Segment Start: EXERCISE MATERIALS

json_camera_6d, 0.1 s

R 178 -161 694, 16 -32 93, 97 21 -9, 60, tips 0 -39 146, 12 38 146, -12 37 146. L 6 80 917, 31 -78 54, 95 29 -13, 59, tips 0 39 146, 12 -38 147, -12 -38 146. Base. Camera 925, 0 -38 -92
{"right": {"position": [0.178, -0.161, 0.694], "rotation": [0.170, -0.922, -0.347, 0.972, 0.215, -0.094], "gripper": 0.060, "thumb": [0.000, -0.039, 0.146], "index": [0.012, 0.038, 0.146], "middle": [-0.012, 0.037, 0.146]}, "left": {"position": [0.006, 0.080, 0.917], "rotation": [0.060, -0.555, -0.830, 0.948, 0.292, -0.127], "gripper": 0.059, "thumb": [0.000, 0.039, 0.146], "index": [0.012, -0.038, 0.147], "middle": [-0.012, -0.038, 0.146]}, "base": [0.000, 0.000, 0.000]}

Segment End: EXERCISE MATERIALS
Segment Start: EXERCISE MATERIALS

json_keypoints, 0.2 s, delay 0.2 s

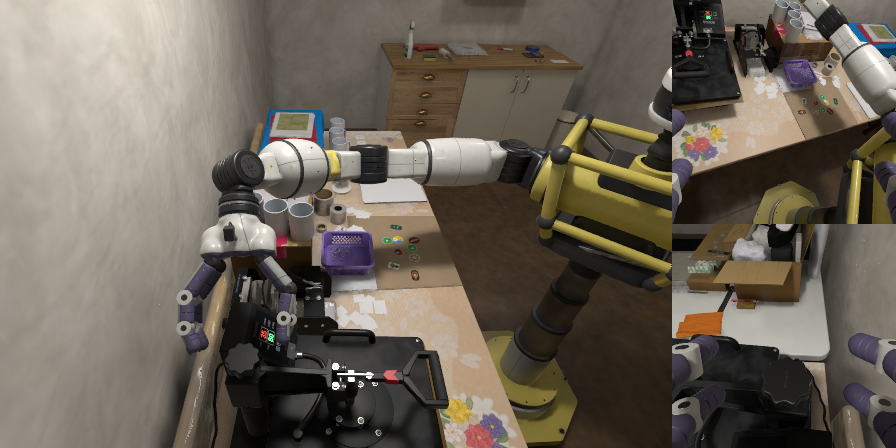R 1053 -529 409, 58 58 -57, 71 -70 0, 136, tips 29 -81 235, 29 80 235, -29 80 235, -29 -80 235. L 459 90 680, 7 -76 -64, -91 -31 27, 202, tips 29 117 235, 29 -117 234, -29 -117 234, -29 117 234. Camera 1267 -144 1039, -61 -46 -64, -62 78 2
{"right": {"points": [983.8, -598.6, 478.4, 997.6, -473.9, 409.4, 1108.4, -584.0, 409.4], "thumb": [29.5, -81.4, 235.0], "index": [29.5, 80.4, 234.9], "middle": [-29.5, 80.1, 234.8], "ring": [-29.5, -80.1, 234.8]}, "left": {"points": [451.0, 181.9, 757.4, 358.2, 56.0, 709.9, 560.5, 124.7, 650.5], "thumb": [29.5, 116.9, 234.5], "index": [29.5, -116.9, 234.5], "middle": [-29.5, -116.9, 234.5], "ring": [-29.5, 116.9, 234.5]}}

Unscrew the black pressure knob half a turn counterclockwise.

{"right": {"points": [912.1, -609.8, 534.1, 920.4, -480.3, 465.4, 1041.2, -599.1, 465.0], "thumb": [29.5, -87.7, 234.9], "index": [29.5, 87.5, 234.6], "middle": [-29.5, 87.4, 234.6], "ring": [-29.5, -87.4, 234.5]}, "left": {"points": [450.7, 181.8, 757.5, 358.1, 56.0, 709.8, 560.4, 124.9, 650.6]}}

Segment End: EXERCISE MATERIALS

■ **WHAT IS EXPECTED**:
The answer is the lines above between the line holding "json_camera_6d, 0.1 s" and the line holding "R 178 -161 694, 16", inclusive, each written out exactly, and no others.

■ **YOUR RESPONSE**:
json_camera_6d, 0.1 s

R 178 -161 694, 16 -32 93, 97 21 -9, 60, tips 0 -39 146, 12 38 146, -12 37 146. L 6 80 917, 31 -78 54, 95 29 -13, 59, tips 0 39 146, 12 -38 147, -12 -38 146. Base. Camera 925, 0 -38 -92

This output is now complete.